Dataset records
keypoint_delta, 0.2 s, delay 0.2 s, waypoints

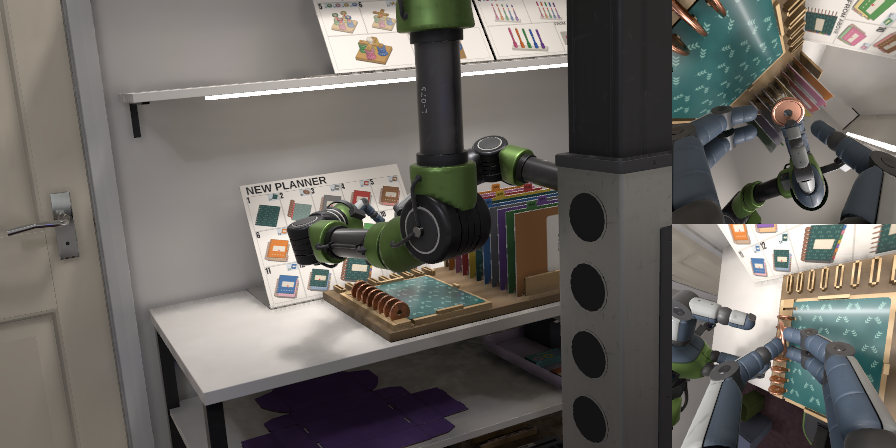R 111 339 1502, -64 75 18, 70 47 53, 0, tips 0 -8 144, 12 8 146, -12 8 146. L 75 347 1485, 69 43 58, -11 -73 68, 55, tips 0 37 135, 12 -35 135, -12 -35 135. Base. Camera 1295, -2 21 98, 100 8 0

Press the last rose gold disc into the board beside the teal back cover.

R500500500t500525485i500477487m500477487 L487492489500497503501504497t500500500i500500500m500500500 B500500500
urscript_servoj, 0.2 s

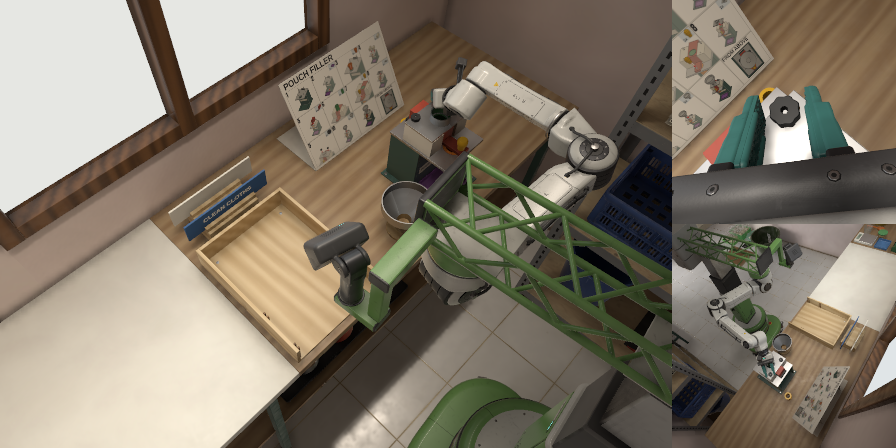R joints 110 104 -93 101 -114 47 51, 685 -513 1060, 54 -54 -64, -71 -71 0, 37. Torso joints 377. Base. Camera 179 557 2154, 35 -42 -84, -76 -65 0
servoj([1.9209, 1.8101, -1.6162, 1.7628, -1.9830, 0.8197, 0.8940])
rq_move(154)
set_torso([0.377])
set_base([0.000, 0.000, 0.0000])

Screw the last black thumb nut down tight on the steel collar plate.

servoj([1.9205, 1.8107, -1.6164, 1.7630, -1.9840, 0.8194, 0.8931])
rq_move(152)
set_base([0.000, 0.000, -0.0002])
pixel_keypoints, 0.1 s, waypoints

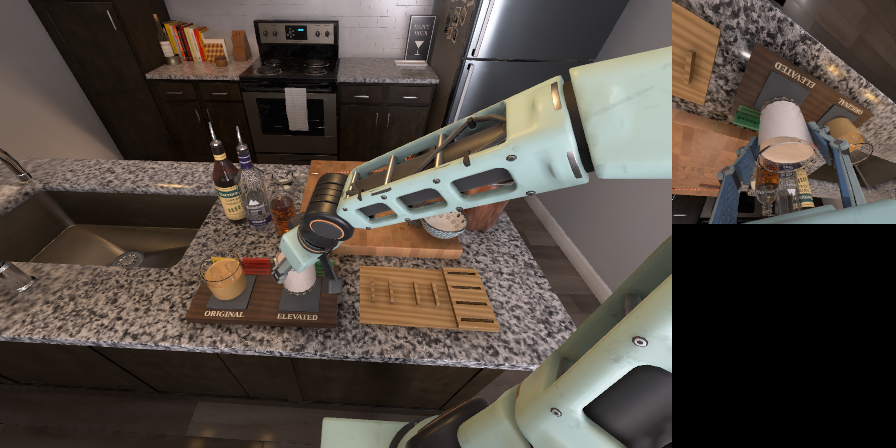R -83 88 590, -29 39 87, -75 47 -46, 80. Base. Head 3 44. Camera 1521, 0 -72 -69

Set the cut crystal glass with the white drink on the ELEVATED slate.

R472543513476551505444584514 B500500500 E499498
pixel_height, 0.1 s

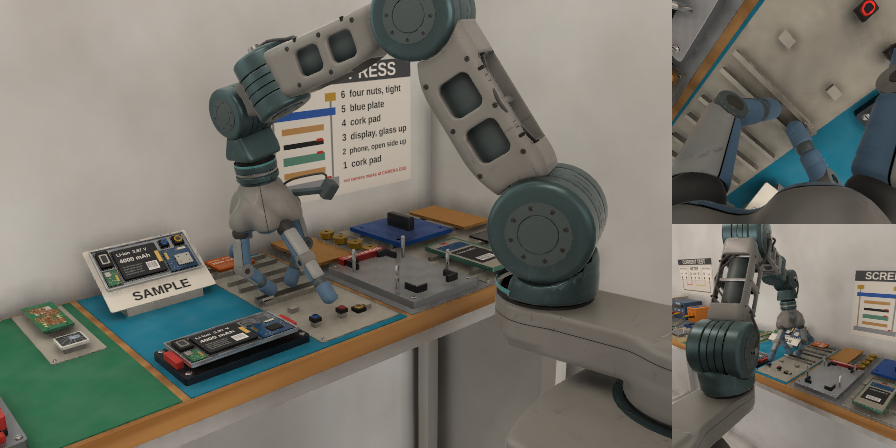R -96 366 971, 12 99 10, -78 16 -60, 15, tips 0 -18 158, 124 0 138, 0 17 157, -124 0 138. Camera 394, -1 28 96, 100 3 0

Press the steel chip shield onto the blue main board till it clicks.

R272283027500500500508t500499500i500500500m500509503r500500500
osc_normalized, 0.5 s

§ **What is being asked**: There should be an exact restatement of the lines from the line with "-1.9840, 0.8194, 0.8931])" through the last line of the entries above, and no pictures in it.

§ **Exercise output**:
servoj([1.9205, 1.8107, -1.6164, 1.7630, -1.9840, 0.8194, 0.8931])
rq_move(152)
set_base([0.000, 0.000, -0.0002])
pixel_keypoints, 0.1 s, waypoints

R -83 88 590, -29 39 87, -75 47 -46, 80. Base. Head 3 44. Camera 1521, 0 -72 -69

Set the cut crystal glass with the white drink on the ELEVATED slate.

R472543513476551505444584514 B500500500 E499498
pixel_height, 0.1 s

R -96 366 971, 12 99 10, -78 16 -60, 15, tips 0 -18 158, 124 0 138, 0 17 157, -124 0 138. Camera 394, -1 28 96, 100 3 0

Press the steel chip shield onto the blue main board till it clicks.

R272283027500500500508t500499500i500500500m500509503r500500500
osc_normalized, 0.5 s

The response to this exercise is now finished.